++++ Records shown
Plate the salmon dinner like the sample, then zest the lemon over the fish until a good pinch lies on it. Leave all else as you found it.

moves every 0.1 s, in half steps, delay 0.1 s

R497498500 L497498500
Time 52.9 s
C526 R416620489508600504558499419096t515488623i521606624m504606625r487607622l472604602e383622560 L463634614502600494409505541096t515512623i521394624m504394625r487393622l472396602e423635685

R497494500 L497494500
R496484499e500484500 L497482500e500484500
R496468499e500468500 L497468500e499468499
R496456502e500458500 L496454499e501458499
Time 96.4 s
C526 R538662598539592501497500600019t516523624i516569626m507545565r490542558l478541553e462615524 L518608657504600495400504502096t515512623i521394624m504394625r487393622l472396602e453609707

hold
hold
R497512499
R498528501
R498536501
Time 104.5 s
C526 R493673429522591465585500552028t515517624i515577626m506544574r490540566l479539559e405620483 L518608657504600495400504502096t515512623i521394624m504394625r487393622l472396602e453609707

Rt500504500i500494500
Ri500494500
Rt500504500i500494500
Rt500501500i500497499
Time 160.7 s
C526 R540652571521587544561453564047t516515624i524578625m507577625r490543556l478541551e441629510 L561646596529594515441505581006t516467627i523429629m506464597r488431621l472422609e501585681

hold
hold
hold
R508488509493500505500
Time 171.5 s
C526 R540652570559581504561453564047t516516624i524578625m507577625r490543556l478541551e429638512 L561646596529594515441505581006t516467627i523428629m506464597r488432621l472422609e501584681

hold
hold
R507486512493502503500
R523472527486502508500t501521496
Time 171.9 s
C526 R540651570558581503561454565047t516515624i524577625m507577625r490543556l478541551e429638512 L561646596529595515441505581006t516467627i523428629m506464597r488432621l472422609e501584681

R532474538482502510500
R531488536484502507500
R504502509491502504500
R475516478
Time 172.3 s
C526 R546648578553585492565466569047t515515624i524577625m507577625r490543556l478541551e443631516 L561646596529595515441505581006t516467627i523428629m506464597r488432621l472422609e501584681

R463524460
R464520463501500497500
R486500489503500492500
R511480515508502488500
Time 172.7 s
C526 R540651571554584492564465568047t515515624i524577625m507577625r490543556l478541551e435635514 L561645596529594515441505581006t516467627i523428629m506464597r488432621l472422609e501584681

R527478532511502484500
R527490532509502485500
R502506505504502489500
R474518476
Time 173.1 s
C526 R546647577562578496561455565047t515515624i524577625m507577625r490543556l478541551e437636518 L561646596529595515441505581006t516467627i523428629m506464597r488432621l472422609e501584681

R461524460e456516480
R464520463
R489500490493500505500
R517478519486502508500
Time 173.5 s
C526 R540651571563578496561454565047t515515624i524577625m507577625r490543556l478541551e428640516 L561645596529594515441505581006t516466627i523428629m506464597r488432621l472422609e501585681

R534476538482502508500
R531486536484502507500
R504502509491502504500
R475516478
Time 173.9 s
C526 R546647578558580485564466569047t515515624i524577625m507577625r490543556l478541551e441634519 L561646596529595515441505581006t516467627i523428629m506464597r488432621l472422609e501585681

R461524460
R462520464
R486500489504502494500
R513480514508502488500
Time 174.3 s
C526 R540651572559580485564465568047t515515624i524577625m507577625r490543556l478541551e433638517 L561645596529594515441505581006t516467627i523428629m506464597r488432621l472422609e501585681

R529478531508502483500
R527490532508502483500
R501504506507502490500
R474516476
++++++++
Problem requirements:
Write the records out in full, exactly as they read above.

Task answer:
Plate the salmon dinner like the sample, then zest the lemon over the fish until a good pinch lies on it. Leave all else as you found it.

moves every 0.1 s, in half steps, delay 0.1 s

R497498500 L497498500
Time 52.9 s
C526 R416620489508600504558499419096t515488623i521606624m504606625r487607622l472604602e383622560 L463634614502600494409505541096t515512623i521394624m504394625r487393622l472396602e423635685

R497494500 L497494500
R496484499e500484500 L497482500e500484500
R496468499e500468500 L497468500e499468499
R496456502e500458500 L496454499e501458499
Time 96.4 s
C526 R538662598539592501497500600019t516523624i516569626m507545565r490542558l478541553e462615524 L518608657504600495400504502096t515512623i521394624m504394625r487393622l472396602e453609707

hold
hold
R497512499
R498528501
R498536501
Time 104.5 s
C526 R493673429522591465585500552028t515517624i515577626m506544574r490540566l479539559e405620483 L518608657504600495400504502096t515512623i521394624m504394625r487393622l472396602e453609707

Rt500504500i500494500
Ri500494500
Rt500504500i500494500
Rt500501500i500497499
Time 160.7 s
C526 R540652571521587544561453564047t516515624i524578625m507577625r490543556l478541551e441629510 L561646596529594515441505581006t516467627i523429629m506464597r488431621l472422609e501585681

hold
hold
hold
R508488509493500505500
Time 171.5 s
C526 R540652570559581504561453564047t516516624i524578625m507577625r490543556l478541551e429638512 L561646596529594515441505581006t516467627i523428629m506464597r488432621l472422609e501584681

hold
hold
R507486512493502503500
R523472527486502508500t501521496
Time 171.9 s
C526 R540651570558581503561454565047t516515624i524577625m507577625r490543556l478541551e429638512 L561646596529595515441505581006t516467627i523428629m506464597r488432621l472422609e501584681

R532474538482502510500
R531488536484502507500
R504502509491502504500
R475516478
Time 172.3 s
C526 R546648578553585492565466569047t515515624i524577625m507577625r490543556l478541551e443631516 L561646596529595515441505581006t516467627i523428629m506464597r488432621l472422609e501584681

R463524460
R464520463501500497500
R486500489503500492500
R511480515508502488500
Time 172.7 s
C526 R540651571554584492564465568047t515515624i524577625m507577625r490543556l478541551e435635514 L561645596529594515441505581006t516467627i523428629m506464597r488432621l472422609e501584681

R527478532511502484500
R527490532509502485500
R502506505504502489500
R474518476
Time 173.1 s
C526 R546647577562578496561455565047t515515624i524577625m507577625r490543556l478541551e437636518 L561646596529595515441505581006t516467627i523428629m506464597r488432621l472422609e501584681

R461524460e456516480
R464520463
R489500490493500505500
R517478519486502508500
Time 173.5 s
C526 R540651571563578496561454565047t515515624i524577625m507577625r490543556l478541551e428640516 L561645596529594515441505581006t516466627i523428629m506464597r488432621l472422609e501585681

R534476538482502508500
R531486536484502507500
R504502509491502504500
R475516478
Time 173.9 s
C526 R546647578558580485564466569047t515515624i524577625m507577625r490543556l478541551e441634519 L561646596529595515441505581006t516467627i523428629m506464597r488432621l472422609e501585681

R461524460
R462520464
R486500489504502494500
R513480514508502488500
Time 174.3 s
C526 R540651572559580485564465568047t515515624i524577625m507577625r490543556l478541551e433638517 L561645596529594515441505581006t516467627i523428629m506464597r488432621l472422609e501585681

R529478531508502483500
R527490532508502483500
R501504506507502490500
R474516476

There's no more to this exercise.